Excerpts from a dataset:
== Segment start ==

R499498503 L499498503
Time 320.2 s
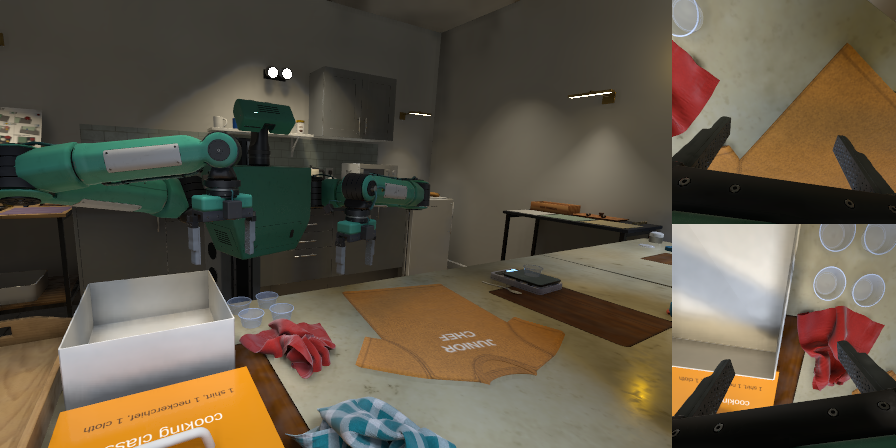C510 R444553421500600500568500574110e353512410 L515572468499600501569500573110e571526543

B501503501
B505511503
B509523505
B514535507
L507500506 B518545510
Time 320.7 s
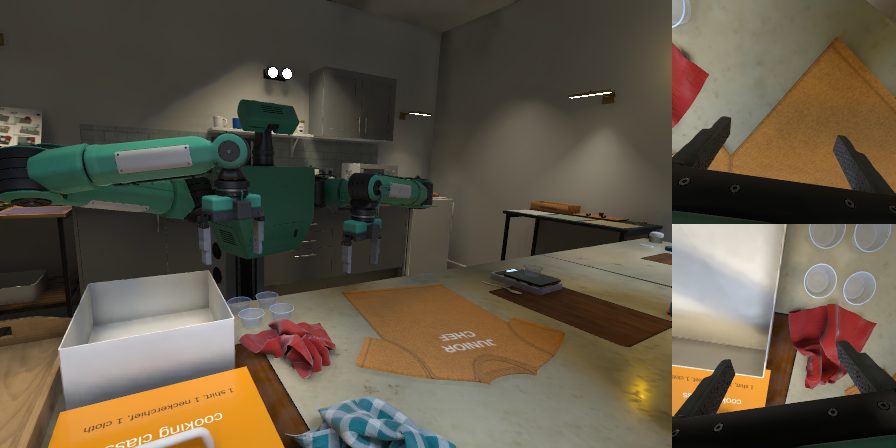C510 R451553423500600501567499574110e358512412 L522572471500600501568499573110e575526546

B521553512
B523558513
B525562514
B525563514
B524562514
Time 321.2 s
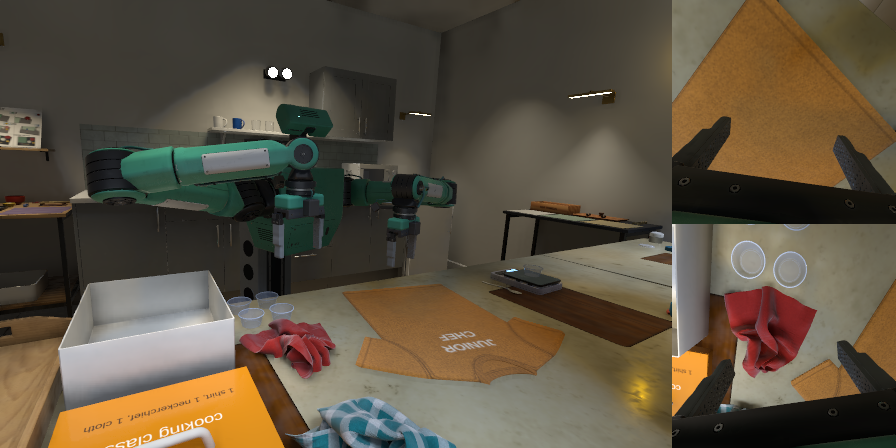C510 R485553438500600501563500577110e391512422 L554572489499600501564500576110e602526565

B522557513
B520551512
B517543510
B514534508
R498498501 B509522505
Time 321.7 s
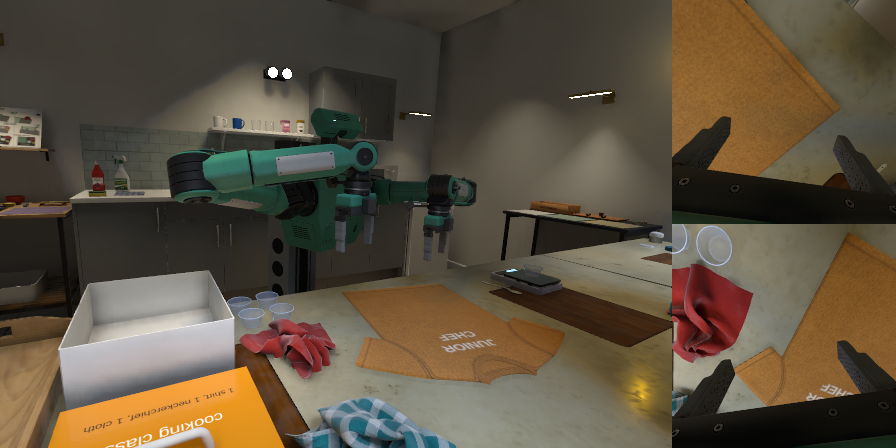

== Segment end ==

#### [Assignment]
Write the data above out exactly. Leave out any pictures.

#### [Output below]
R499498503 L499498503
Time 320.2 s
C510 R444553421500600500568500574110e353512410 L515572468499600501569500573110e571526543

B501503501
B505511503
B509523505
B514535507
L507500506 B518545510
Time 320.7 s
C510 R451553423500600501567499574110e358512412 L522572471500600501568499573110e575526546

B521553512
B523558513
B525562514
B525563514
B524562514
Time 321.2 s
C510 R485553438500600501563500577110e391512422 L554572489499600501564500576110e602526565

B522557513
B520551512
B517543510
B514534508
R498498501 B509522505
Time 321.7 s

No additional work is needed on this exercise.